As I said, the Gospel of Mark never presents the Risen Jesus to us. The other Gospels do, claiming that people actually saw him - in the garden, on the Road to Emmaus, in a locked room. They not only saw him, but they touched him and ate with him and listened to him. But in Mark, there is only a promise. The young man who told them that Jesus had been raised also told them where they could see that for themselves. He said: “Go tell his disciples and Peter that he is going ahead of you to Galilee; there (out there in the future, in the living of your lives, in your everyday) you will see him, just as he told you.”
And so they set out on a journey into the rest of their lives, into the unknown of tomorrow, into a world dominated by a hostile Empire that crucified their Lord. They went, hoping, wondering if this outlandish promise could possibly be true. But they went, because the promise was all they really had.
That’s all we really have too. All the other layers of what it means to celebrate Easter have been stripped away. Even coming to church has been taken from us. But we are not bereft this Easter. We are not left on our own this Easter. Like the women, we have the promise that the Risen Christ goes before us into whatever it is that frightens us. It is there that we will find him.

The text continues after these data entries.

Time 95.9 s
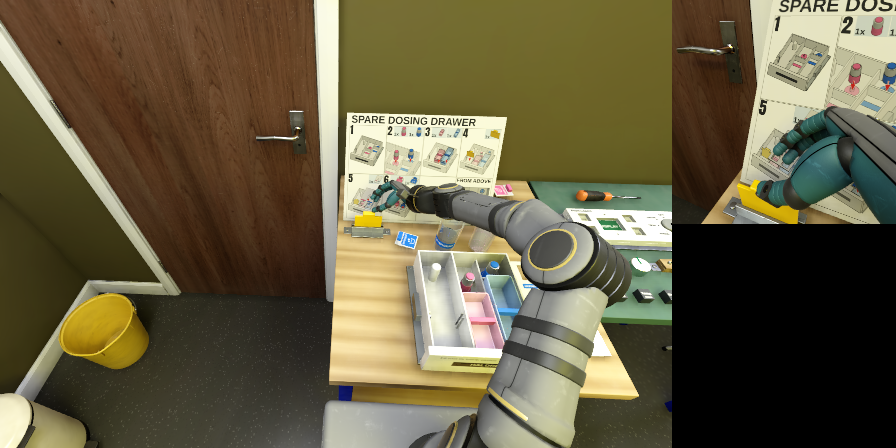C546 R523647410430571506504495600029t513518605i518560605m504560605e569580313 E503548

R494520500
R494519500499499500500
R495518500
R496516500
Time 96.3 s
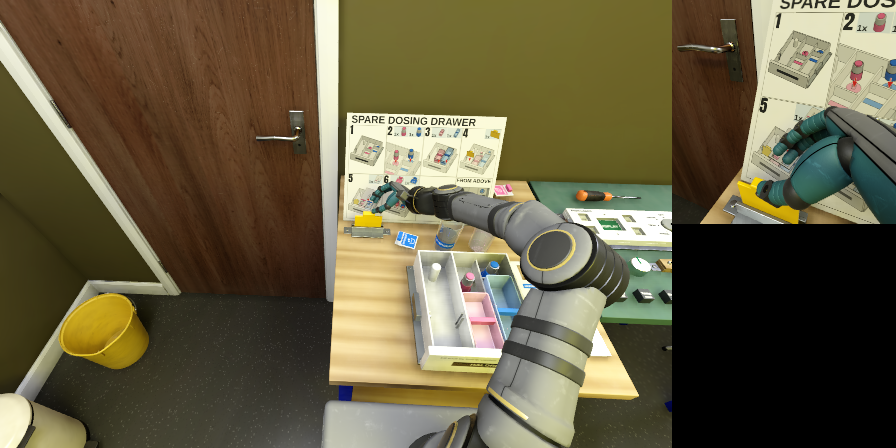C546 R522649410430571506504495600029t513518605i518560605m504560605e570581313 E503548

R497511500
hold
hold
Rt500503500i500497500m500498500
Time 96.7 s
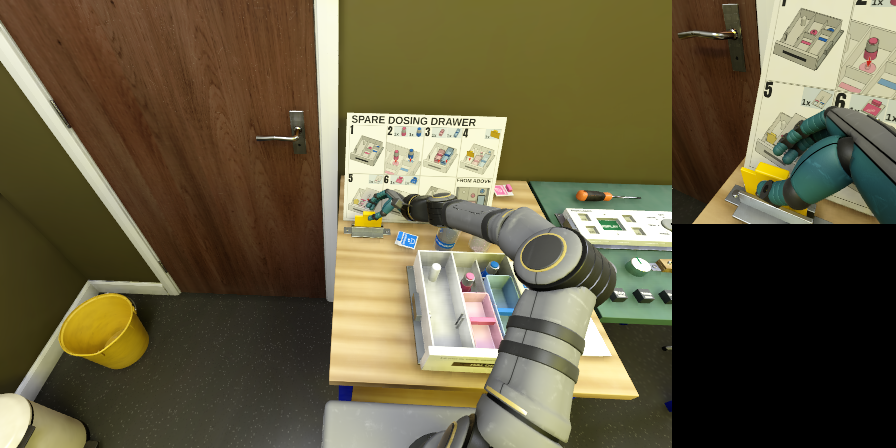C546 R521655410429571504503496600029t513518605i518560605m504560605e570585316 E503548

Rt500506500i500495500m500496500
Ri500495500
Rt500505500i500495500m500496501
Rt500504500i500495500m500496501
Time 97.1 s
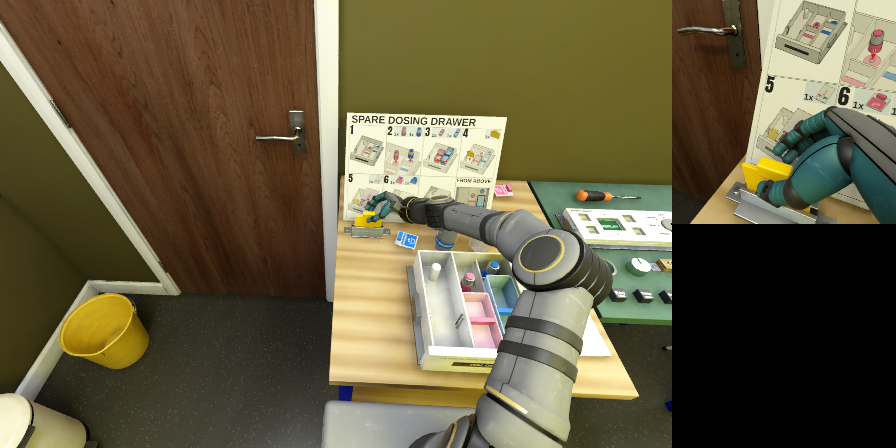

Perhaps this year we can actually grab hold of that promise. Because if this were just like any other Easter, with bonnets and brunches and chocolates and friends, would we really hear that message? Would we come to church and leave unmoved by a message meant to move the whole world? It’s possible. All those layers might get in the way and obscure the truth that is meant to set us free.
If there is any blessing in this empty church on Easter Sunday, it’s this powerful reminder: one does not come here to find the Risen Christ. He was not in the tomb. And he will not be contained in this or any other sanctuary. He’s out there, ahead of us. He’s out there, in the days of our isolation and fear and boredom yet to be. And he is out there, in those days beyond this crisis. There we will see him.
We are left to imagine that an empty tomb and a strange young man did not quite convince the women that Christ was alive. It was their going to Galilee that did that. They got there to find what we find - that there is no place on this whole earth, no fear so stark, no valley so deep that the Risen Jesus will not appear when we need him most. And when he does, we join the faithful women in proclaiming: The Lord is risen; he is risen indeed!